Всю эту тираду Егор Егорыч произнес, поматывая головой и с такою, видимо, верою в правду им говоримого, что это смутило даже несколько Ченцова.
– Ну, это, дядя, вы ошибаетесь! – начал тот не таким уж уверенным тоном. – Золота я и в царстве небесном пожелаю, а то сидеть там все под деревцами и кушать яблочки – скучно!.. Женщины там тоже, должно быть, все из старых монахинь…
– Перестань болтать! – остановил его с чувством тоски и досады Марфин. – Кроме уж кощунства, это очень неумно, неостроумно и несмешно!

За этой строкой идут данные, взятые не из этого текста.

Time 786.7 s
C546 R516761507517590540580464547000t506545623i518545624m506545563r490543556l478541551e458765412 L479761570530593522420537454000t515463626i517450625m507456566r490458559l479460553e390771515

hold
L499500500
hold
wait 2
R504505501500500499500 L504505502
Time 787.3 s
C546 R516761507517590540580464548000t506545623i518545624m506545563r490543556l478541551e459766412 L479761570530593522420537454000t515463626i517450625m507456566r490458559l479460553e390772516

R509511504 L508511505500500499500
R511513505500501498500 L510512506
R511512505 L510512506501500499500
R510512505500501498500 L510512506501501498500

– Вам, дядя, хорошо так рассуждать! У вас нет никаких желаний и денег много, а у меня наоборот!.. Заневолю о том говоришь, чем болишь!.. Вчера, черт возьми, без денег, сегодня без денег, завтра тоже, и так бесконечная перспектива idem per idem!..[14] – проговорил Ченцов и, вытянувшись во весь свой длинный рост на стуле, склонил голову на грудь. Насмешливое выражение лица его переменилось на какое-то даже страдальческое.

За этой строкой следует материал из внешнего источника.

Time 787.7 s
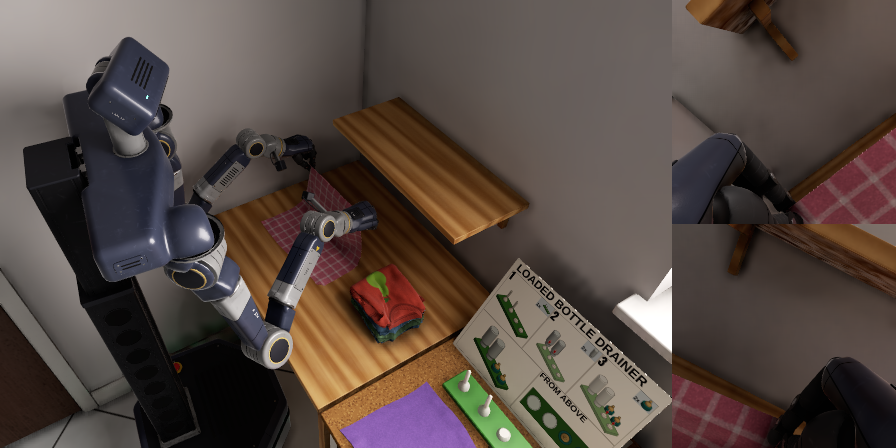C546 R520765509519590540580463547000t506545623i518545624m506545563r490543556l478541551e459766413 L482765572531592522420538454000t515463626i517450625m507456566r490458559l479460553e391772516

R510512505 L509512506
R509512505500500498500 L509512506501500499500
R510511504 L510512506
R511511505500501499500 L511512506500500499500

– И что ж в результате будет?.. – продолжал он рассуждать. – По необходимости продашь себя какой-нибудь корове с золотыми сосками.
Все эти слова племянника Егор Егорыч выслушал сначала молча: видимо, что в нем еще боролось чувство досады на того с чувством сожаления, и последнее, конечно, как всегда это случалось, восторжествовало.

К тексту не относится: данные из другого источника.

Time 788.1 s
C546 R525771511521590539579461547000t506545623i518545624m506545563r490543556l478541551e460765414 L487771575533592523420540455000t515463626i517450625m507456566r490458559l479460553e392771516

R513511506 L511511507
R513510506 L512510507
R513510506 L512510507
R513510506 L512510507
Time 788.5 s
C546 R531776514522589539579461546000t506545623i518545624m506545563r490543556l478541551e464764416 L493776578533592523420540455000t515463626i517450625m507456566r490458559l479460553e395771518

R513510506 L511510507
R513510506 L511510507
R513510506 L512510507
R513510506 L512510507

– Разве у тебя нет денег? – спросил он с живостью и заметно довольный тем, что победил себя.
– Ни копейки!.. – отвечал Ченцов.
– Так ты бы давно это сказал, – забормотал, по обыкновению, Марфин, – с того бы и начал, чем городить околесную; на, возьми! – закончил он и, вытащив из бокового кармана своего толстую пачку ассигнаций, швырнул ее Ченцову.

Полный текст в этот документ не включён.